However, there are some relationships that are certainly incorrect:
- higher affects Mother’s education - this relationship does not make sense as students who wants to pursue higher education does not affect mother’s education. It could be the other way round.
To avoid these erroneous relationships, we can re-run structure learning with some added constraints:
[12]:
sm = from_pandas(struct_data, tabu_edges=[("higher", "Medu")], w_threshold=0.8)

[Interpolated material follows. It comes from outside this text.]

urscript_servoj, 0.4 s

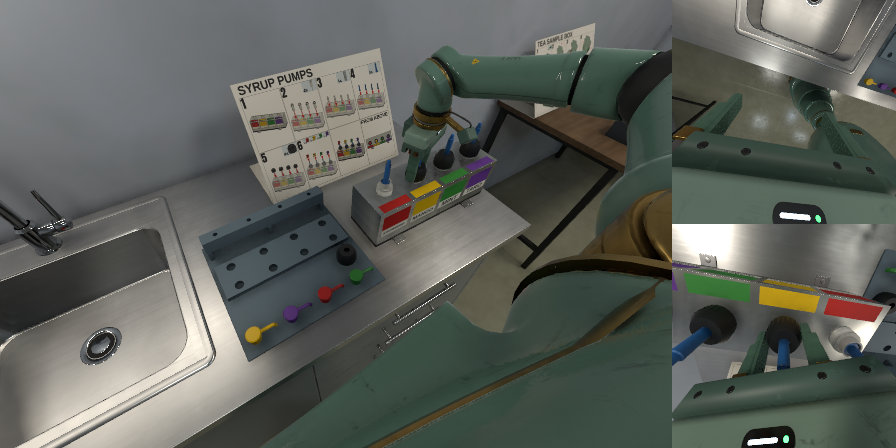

_, _, _ = plot_structure(sm)
Modifying the Structure¶
To correct erroneous relationships, we can incorporate domain knowledge into the model after structure learning. We can modify the structure model through adding and deleting the edges. For example, we can add and remove edges as:
[13]:
sm.add_edge("failures", "G1")
sm.remove_edge("Pstatus", "G1")
sm.remove_edge("address", "G1")
We can now visualise our updated structure to confirm it looks reasonable.
[14]:
_, _, _ = plot_structure(sm)
We can see there are two separate subgraphs here in the visualisation plot: Dalc->Walc
and the other big subgraph. We can retrieve the largest subgraph easily by calling the StructureModel function get_largest_subgraph()
.
[15]:
sm = sm.get_largest_subgraph()
_, _, _ = plot_structure(sm)
After deciding on how the final structure model should look, we can instantiate a BayesianNetwork
.
[16]:
from causalnex.network import BayesianNetwork
bn = BayesianNetwork(sm)
We are now ready to move on to learning the conditional probability distribution of different features in the BayesianNetwork
.
Fitting the Conditional Distribution of the Bayesian Network¶
Preparing the Discretised Data¶
Bayesian Networks in CausalNex support only discrete distributions. Any continuous features, or features with a large number of categories, should be discretised prior to fitting the Bayesian Network. Models containing variables with many possible values will typically be badly fit, and exhibit poor performance.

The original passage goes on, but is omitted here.